Considerando essa petulante atitude como uma verdade insuperável, Temer ao final tudo sintetizou, com outras palavras: negar seus feitos seria um desserviço ao Brasil tanto quanto em razão daquilo se sentia autorizado a procurar outros políticos para juntos derrotarem quem quer ouse apeá-los do poder. Disse que juntamente com o finório FHC, com Geraldo Alckmin, com Rodrigo Maia, com Ciro Gomes – com os quais já conversou ou vai falar – e, também, com quem quer que a eles se unam, estão mais do que prontos para enfrentar o pleito eleitoral deste ano. Então é assim: responder pelo mal que praticaram nem pensar. O propósito é claro, vão todos continuar no mesmo lugar ou quem sabe em posições mais privilegiadas ainda.

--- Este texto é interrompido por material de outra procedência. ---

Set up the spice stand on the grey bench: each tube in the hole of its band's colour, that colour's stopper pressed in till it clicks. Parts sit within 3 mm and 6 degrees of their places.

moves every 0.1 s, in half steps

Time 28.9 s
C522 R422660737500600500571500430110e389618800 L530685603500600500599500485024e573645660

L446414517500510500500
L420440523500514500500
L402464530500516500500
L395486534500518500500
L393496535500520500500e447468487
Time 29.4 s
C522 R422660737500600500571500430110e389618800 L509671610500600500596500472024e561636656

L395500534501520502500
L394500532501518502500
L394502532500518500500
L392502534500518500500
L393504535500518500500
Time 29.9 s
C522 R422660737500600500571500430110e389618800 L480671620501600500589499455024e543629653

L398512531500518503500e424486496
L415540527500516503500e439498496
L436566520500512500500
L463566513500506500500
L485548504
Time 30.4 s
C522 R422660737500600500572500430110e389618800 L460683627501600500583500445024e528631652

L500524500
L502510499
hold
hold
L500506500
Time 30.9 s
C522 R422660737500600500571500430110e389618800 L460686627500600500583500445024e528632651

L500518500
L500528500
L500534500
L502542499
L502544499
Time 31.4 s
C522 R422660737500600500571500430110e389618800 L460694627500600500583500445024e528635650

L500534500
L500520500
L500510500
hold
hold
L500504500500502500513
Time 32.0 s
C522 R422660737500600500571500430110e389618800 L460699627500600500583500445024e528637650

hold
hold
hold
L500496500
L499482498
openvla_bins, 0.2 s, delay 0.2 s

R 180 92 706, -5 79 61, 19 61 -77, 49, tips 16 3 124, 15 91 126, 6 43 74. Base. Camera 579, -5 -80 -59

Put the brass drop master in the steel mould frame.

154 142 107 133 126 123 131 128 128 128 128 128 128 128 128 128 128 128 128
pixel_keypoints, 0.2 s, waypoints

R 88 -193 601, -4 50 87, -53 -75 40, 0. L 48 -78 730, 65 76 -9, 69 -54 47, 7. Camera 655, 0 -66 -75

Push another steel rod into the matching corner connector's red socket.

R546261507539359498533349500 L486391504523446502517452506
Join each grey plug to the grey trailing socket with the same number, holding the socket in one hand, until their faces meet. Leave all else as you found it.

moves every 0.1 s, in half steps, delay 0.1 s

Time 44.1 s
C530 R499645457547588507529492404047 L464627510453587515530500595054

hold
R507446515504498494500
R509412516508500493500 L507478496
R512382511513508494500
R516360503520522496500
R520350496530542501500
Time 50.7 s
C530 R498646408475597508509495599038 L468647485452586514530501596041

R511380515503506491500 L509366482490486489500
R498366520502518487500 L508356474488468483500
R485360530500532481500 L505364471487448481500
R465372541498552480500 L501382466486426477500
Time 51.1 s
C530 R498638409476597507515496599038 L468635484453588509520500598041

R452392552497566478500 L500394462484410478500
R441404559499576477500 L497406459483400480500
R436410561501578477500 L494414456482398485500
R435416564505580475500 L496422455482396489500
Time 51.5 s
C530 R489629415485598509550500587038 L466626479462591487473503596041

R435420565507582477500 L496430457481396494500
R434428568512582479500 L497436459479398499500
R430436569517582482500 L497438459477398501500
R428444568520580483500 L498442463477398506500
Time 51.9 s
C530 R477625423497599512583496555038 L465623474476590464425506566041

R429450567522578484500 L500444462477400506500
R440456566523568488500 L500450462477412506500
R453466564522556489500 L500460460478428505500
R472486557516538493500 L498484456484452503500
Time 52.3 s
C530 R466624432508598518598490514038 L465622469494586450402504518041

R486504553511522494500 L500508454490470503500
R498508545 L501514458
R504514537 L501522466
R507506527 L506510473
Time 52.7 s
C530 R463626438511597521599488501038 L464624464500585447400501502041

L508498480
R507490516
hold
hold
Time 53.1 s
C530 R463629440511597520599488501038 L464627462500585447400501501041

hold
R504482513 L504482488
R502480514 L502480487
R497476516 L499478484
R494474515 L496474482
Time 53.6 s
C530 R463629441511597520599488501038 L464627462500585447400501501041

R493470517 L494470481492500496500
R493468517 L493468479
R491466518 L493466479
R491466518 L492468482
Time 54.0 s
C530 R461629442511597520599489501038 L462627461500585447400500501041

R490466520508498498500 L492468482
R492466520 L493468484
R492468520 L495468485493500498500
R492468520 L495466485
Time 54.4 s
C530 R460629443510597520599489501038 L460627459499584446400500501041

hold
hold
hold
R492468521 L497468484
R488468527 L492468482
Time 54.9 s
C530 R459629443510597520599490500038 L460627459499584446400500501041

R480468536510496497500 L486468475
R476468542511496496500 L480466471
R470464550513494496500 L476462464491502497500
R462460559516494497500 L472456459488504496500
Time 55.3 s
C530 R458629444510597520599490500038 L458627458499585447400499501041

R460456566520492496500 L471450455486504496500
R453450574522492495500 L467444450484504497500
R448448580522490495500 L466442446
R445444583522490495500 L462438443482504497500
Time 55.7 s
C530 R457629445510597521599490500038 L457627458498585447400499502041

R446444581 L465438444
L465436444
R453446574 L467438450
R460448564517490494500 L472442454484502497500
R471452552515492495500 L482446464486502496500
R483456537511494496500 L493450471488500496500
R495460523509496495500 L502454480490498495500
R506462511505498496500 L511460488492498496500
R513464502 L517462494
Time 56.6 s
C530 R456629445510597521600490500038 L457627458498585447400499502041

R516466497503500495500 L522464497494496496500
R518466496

Esta será a primeira eleição geral que ocorrerá no País depois de tudo que se sabe e do que restou provado em relação aos políticos que aí estão. O povo, principalmente os segmentos mais esclarecidos da sociedade, pode e deve tentar banir do governo ou do parlamento senão todos pelo menos aqueles que sobre cujos ombros pesou, de algum forma, a pecha da corrupção ou o fato de terem sido úteis aos corruptos, tomando extremo cuidado com os que ainda estão soltos, quer porque sua hora não chegou quer porque contra eles não se reuniu prova direta, mas que sabidamente foram aliados no passado da corja petista, da peemedebista e de outros “istas” como: Geraldo Alkmim, Álvaro Dias (gente da antiga turma de FHC); Marina, Ciro Gomes, Aldo Rabello e Cristovam Buarque, ex-asseclas do PT; os vermelhinhos Manuela D’Avila e G. Boulos, ativistas das invasões urbanas e comunistas do atraso, Collor de Mello, figura procurada pela Lava Jato e outros sem expressão que nem cabe mencioná-los. Coloquem essa gente de volta no poder e eles trarão, de novo, a corja de Lula e Dilma, a qual serviram num passado recente. Todos têm uma parcela de culpa pela vergonha e pela desgraça que se abateu sobre esta Nação. É justo perdoá-los nas urnas?